Pinning (subtraction trick correctness)#
  • The grower temporarily pins the parent’s slot while performing move_mapping + build_small + subtract.

  • Pinning prevents the parent histogram (now owned by the large child) from being chosen as an eviction victim mid-operation.

Identity mode (cache_size >= total_nodes)#

When cache_size >= total_nodes, the pool switches to an optimized “identity mapping” mode:

  • node_id == slot_id (no mapping arrays and no LRU timestamps).

  • Slot validity is tracked via a per-tree epoch counter and a per-slot epoch marker.
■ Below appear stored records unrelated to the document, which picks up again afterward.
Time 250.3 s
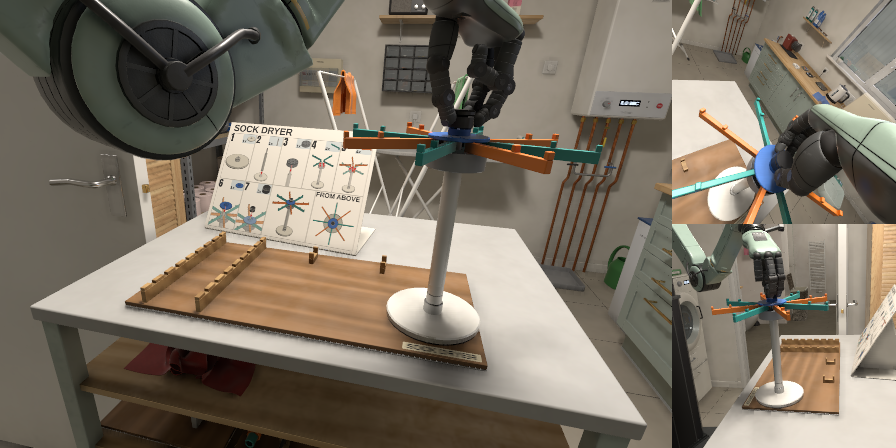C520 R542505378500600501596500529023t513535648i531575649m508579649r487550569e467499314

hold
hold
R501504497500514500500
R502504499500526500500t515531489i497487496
  • reset_mappings() bumps the epoch, so the next acquire(node) returns Miss unless that slot has already been built in the current epoch.

This avoids resetting large mapping arrays when the cache can hold all nodes.

What happens on eviction#

If a parent histogram needed for the subtraction trick is not in the pool when splitting, training falls back to building both child histograms directly. Increasing cache_size reduces the likelihood of this fallback at the cost of memory.

Parallelization Strategy#

                     ┌─────────────┐
                     │  TreeGrower │
                     └──────┬──────┘
                            │
       ┌────────────────────┴────────────────────┐
       ▼                                         ▼
┌─────────────────┐                    ┌─────────────────┐
│ Feature-parallel│                    │ Level-parallel  │
│ (single node)   │                    │ (multiple nodes)│
└─────────────────┘                    └─────────────────┘
        ↓                                       ↓
  Many features                           Many nodes
  Large histograms                        Shallow trees

Feature-parallel is default: Each feature’s histogram region is disjoint, enabling safe parallel writes without locks.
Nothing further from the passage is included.